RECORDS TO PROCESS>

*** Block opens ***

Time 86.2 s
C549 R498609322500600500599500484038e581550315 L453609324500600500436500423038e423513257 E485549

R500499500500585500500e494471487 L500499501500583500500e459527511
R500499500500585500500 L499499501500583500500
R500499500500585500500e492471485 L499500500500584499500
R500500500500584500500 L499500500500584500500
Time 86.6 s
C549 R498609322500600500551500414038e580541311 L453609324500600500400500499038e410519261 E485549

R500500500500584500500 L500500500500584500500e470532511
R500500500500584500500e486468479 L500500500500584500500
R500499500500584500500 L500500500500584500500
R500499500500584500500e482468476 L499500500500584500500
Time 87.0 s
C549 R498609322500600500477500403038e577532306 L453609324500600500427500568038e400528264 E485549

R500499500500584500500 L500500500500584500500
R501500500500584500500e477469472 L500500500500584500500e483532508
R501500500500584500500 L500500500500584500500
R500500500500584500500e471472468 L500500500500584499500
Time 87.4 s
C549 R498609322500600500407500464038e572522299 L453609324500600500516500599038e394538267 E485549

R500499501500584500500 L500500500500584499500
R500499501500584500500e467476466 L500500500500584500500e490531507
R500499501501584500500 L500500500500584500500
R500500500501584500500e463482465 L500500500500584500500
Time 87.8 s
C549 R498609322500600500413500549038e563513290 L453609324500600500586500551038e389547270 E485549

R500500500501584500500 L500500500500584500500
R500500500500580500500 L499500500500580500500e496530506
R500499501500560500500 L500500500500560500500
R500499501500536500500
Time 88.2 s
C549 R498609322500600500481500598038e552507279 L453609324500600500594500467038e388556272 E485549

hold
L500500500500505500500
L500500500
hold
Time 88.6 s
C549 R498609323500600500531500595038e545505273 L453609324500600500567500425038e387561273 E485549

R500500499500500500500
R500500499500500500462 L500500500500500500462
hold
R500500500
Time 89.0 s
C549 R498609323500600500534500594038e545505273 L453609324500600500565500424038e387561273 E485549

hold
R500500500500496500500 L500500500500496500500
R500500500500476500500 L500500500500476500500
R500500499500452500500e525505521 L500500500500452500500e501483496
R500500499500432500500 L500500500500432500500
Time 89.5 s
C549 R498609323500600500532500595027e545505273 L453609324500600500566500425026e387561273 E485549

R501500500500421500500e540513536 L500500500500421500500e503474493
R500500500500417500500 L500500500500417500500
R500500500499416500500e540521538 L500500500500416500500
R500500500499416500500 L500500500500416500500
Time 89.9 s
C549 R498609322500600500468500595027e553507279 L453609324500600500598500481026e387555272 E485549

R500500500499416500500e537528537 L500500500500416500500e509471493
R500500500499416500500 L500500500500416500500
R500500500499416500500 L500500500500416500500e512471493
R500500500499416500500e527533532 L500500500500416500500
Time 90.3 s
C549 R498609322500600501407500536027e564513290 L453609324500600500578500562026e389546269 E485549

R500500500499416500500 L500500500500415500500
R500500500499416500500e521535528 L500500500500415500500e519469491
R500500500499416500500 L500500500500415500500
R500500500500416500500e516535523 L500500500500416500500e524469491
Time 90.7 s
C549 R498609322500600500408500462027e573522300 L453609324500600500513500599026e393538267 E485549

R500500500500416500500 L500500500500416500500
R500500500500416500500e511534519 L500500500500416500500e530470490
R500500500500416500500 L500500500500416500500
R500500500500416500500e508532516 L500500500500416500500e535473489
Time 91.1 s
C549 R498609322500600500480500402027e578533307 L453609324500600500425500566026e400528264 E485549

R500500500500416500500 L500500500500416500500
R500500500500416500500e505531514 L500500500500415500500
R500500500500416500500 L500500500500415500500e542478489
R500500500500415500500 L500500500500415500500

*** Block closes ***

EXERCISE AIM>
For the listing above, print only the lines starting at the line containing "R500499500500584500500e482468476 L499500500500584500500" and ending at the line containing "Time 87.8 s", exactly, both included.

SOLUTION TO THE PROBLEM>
R500499500500584500500e482468476 L499500500500584500500
Time 87.0 s
C549 R498609322500600500477500403038e577532306 L453609324500600500427500568038e400528264 E485549

R500499500500584500500 L500500500500584500500
R501500500500584500500e477469472 L500500500500584500500e483532508
R501500500500584500500 L500500500500584500500
R500500500500584500500e471472468 L500500500500584499500
Time 87.4 s
C549 R498609322500600500407500464038e572522299 L453609324500600500516500599038e394538267 E485549

R500499501500584500500 L500500500500584499500
R500499501500584500500e467476466 L500500500500584500500e490531507
R500499501501584500500 L500500500500584500500
R500500500501584500500e463482465 L500500500500584500500
Time 87.8 s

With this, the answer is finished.